Uno de los personajes del cubano Jesús Díaz mira un mapa de la isla y afirma que nunca había visto a su país tan parecido a un lagarto, esos animales esquizofrénicos que, mientras se comen a sus víctimas, lloran amargamente.
¿Serán lágrimas parecidas las que derramamos por la renuncia de Fidel Castro, ese anciano que no le dio el gusto ni a sus más acérrimos detractores de terminar como Milosevic o Hoenecker, menos míticos que el cubano, más pedestres? Quizá la respuesta esté en que la Revolución Cubana fue mucho más compleja que las dictaduras de Europa del Este, o quizá, en que esa revolución fue mucho más nuestra, en que ella fue parte de la historia con mayúsculas y, por supuesto, no queríamos perdérnosla.
Fidel deja el poder, viejo, apolillado, intragable, pero lo hace por sus fueros, como lo hizo incluso ante su más resonante fracaso, aquel cuartel Moncada que logró transformar, por obra y gracia de la retórica, en Sierra Maestra. Esa invencibilidad es la que forja mitos. Ahí encontramos al mejor Fidel Castro, no el de los últimos años, el que andaba devaluado y ensangrentado, sino el de la abnegada resistencia, el de la guerra no declarada, el de la dignidad (o empecinamiento, que en Latinoamérica es lo mismo). Fidel era David, y Goliat no podía con él… y además curaba niños y sacaba atletas.
Pero no se come ni se es libre con dignidad. Fidel no logró reinventarse y terminó por incomodarnos y volvérsenos antipático, casi como un paseo por el casco viejo de La Habana: en un Chevrolet del ’50, mirando una ciudad de cuento después del vendaval; Patria o Muerte frente a la Oficina de Intereses Norteamericanos cierto, pero con “jineteras” mirando por la ventanilla.
Fidel no tuvo el destino de morir joven como el Che y por eso no pudo dejar que otros construyeran el mito, tuvo que forjárselo a sí mismo, y eso, entre los hombres de carne y hueso, no es posible sin autocracia y egolatría, sin fusilamientos.
Fidel resistió a Kennedy y a Reagan, al ’89 y a Gorbachov, al periodo especial, a las remesas, a los marielitos y a los balseros, incluso a la TV y a You Tube pero no pudo con su historia, con su propia historia.
Si bien no ha muerto, para quienes bordeamos los cuarenta, nuestra vida no será la misma sin Fidel en el poder.

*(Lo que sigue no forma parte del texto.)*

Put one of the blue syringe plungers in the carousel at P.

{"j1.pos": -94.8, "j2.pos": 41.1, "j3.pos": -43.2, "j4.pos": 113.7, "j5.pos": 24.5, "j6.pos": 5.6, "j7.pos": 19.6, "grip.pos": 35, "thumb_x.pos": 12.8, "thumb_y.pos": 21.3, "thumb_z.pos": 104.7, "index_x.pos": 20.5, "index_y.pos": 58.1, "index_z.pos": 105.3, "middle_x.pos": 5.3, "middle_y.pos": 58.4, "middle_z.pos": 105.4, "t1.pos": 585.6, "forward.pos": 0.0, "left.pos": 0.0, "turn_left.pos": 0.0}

Nacimos con el Mayo Francés y no es posible entender éste, o entendernos a nosotros mismos, sin la liberación femenina o la Revolución Cubana (¿acaso hay algo más erótico que esa mujer sin sujetador con la foto del Che sonriendo?).
Fidel representó hasta hace unos años, antes de la conciencia sobre los prisioneros políticos y el control de la vida privada, antes de la persecución a los homosexuales y la mojigatería, la sensación de que todo era posible, de que no sabíamos lo que queríamos pero lo queríamos ya. Eso sí, siempre y cuando transcurriera más allá de nuestras tierras. Porque acá, en cualquier otro país latinoamericano, apenas carne de cañón, apenas dictaduras. Ya Silvio Rodríguez, que es otro de los grandes símbolos de la Revolución Cubana, escribió sobre el pequeño burgués que hace la revolución a lado del ropero y del refrigerador. Esos éramos nosotros. Los otros ya no están aquí lamentablemente, ya no pueden sorprenderse con la noticia.
Que alguien más saque cuentas o aliste la chequera, las apuestas pueden correr, si China o Vietnam, si todo lo contrario; si Brasil o Venezuela; si perestroika sin glasnost (o con una controlada); ¿dónde serán las próximas olimpiadas? En cualquier caso, lo que haga su hermano Raúl no será tan entretenido ni tendrá ese aire de epopeya que supo seducirnos; apenas la constatación de una certeza: estamos más viejos y se nos van acabando héroes y antihéroes.
Antes, cuando se reunían los presidentes latinoamericanos, la expectativa estaba puesta en Fidel Castro: si venía o si no, si hablaría, si saldría a la ventana del hotel a saludar… ahora la izquierda espera a Chávez. Díganme si las cosas no han cambiado.